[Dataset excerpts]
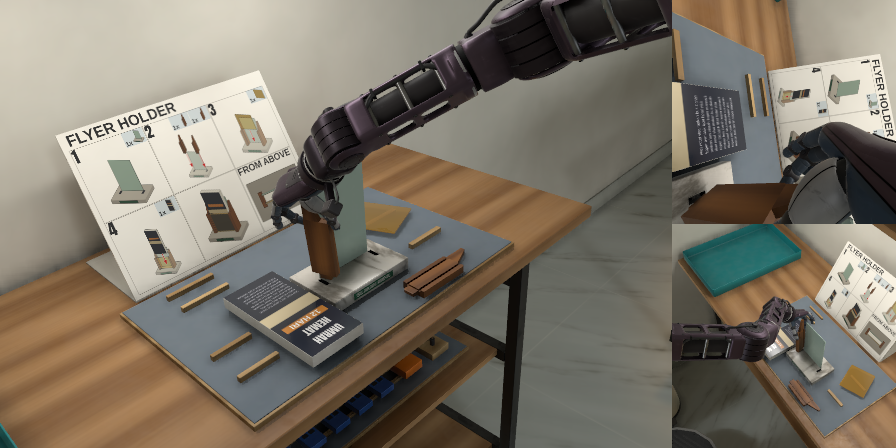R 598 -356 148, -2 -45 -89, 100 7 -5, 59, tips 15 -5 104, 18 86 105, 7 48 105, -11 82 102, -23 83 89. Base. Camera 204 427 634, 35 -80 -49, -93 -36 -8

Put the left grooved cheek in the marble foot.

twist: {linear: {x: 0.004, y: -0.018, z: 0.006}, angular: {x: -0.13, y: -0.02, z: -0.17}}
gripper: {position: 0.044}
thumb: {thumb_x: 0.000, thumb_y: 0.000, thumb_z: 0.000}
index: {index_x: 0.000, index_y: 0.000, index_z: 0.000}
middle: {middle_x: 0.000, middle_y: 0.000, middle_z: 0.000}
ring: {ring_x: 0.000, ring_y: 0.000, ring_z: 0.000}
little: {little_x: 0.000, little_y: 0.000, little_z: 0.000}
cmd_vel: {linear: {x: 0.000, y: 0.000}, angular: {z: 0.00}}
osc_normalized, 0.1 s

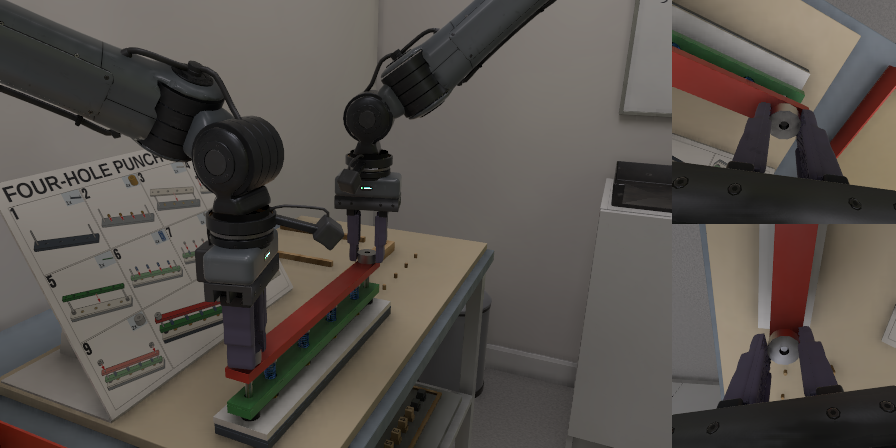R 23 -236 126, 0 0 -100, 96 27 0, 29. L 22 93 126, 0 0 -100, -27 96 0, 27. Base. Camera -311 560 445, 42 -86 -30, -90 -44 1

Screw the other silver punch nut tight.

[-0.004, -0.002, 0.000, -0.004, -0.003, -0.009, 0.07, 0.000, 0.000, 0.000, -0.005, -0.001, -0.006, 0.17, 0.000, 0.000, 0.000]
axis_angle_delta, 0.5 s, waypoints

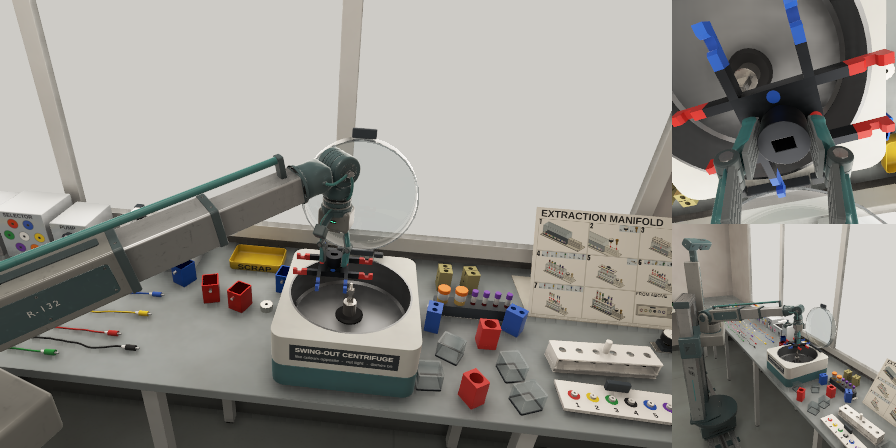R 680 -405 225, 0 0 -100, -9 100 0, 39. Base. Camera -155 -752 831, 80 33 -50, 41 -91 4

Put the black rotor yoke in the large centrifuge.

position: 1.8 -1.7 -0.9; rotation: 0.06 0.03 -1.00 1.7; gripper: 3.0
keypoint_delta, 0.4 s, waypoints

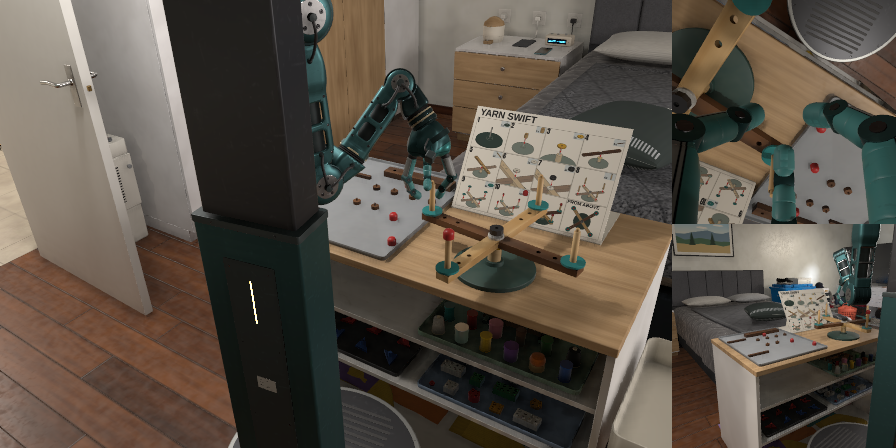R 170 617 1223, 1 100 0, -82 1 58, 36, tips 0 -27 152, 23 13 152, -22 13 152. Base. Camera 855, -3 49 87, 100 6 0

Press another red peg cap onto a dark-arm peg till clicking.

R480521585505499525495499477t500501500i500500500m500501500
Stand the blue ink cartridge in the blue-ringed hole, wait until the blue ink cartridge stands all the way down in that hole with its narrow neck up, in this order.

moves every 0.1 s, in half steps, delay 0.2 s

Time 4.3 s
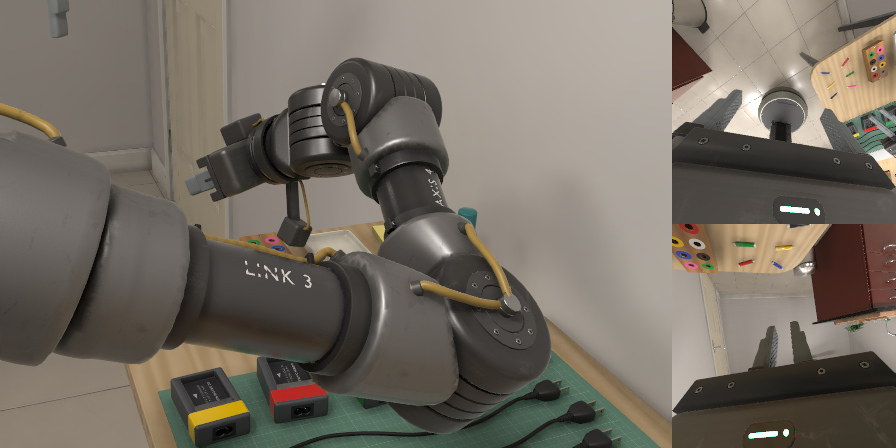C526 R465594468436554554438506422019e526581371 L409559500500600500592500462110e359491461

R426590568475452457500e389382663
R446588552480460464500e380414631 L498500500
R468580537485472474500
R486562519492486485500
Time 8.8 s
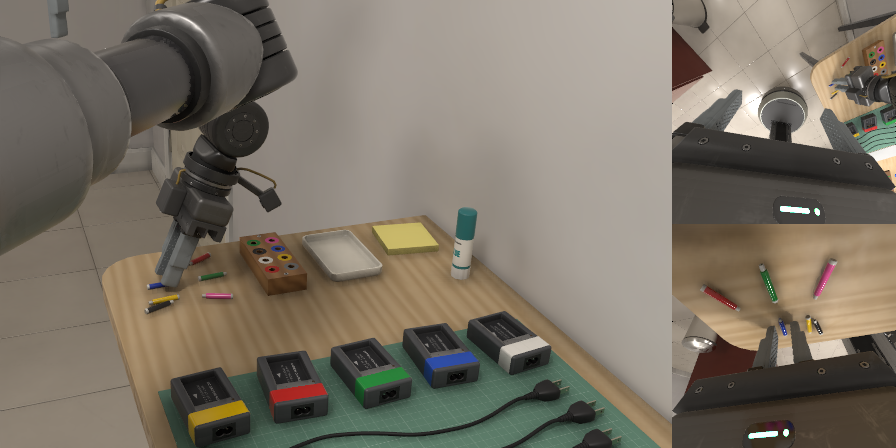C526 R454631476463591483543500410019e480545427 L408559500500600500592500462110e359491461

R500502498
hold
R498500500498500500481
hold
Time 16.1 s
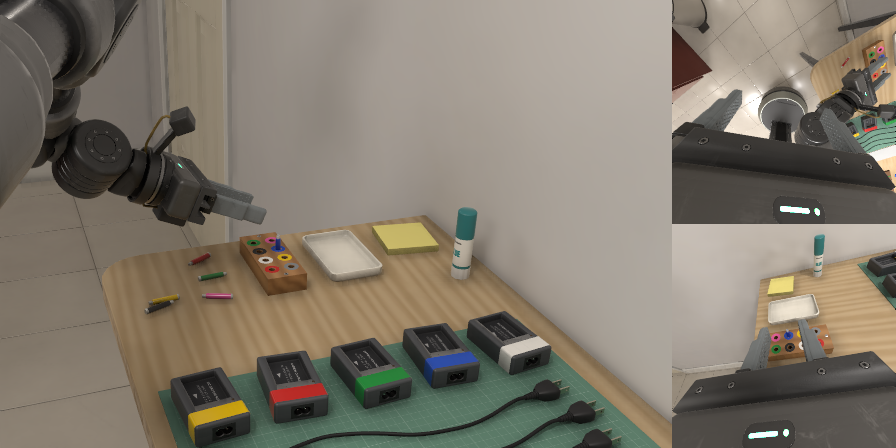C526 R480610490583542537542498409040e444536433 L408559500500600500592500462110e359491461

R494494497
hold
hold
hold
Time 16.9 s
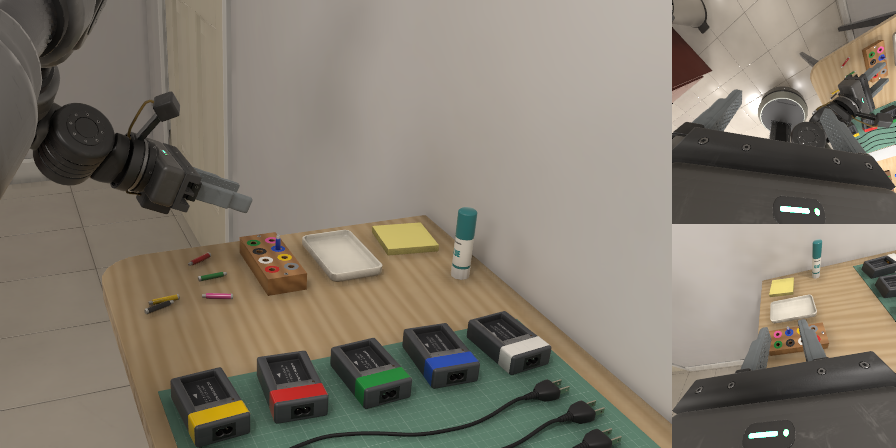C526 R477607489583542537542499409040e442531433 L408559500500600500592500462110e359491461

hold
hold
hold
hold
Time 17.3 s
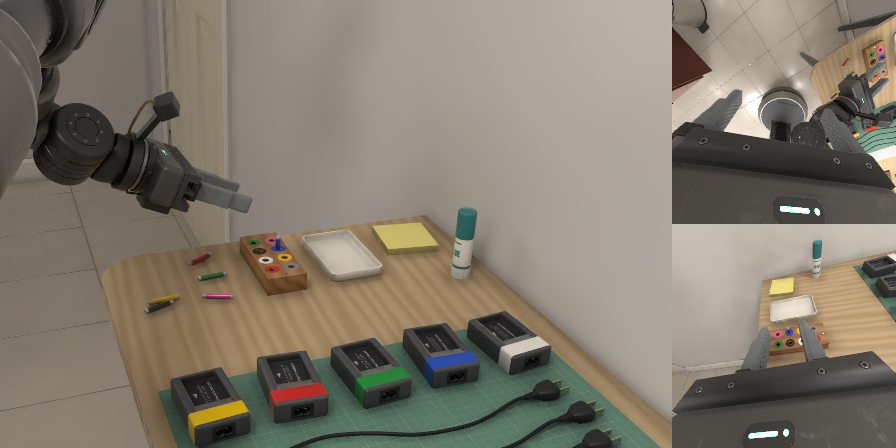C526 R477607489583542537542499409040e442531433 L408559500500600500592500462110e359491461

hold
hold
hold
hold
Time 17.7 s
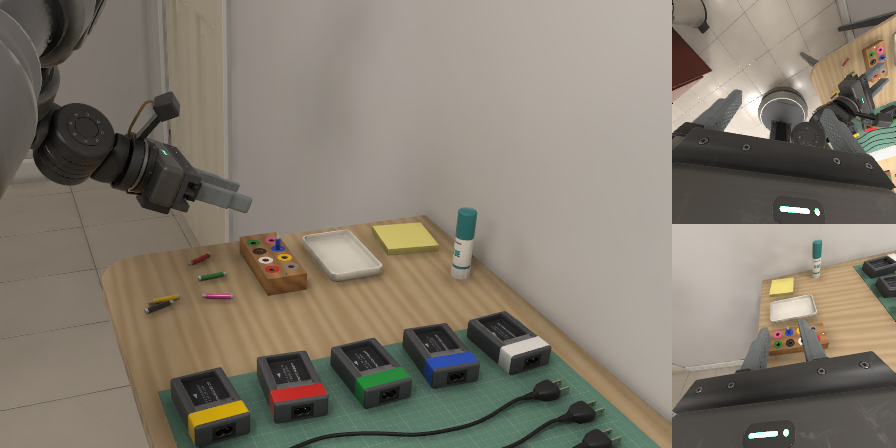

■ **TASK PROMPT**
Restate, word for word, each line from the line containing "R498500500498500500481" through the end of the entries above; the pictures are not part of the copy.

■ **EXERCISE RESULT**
R498500500498500500481
hold
Time 16.1 s
C526 R480610490583542537542498409040e444536433 L408559500500600500592500462110e359491461

R494494497
hold
hold
hold
Time 16.9 s
C526 R477607489583542537542499409040e442531433 L408559500500600500592500462110e359491461

hold
hold
hold
hold
Time 17.3 s
C526 R477607489583542537542499409040e442531433 L408559500500600500592500462110e359491461

hold
hold
hold
hold
Time 17.7 s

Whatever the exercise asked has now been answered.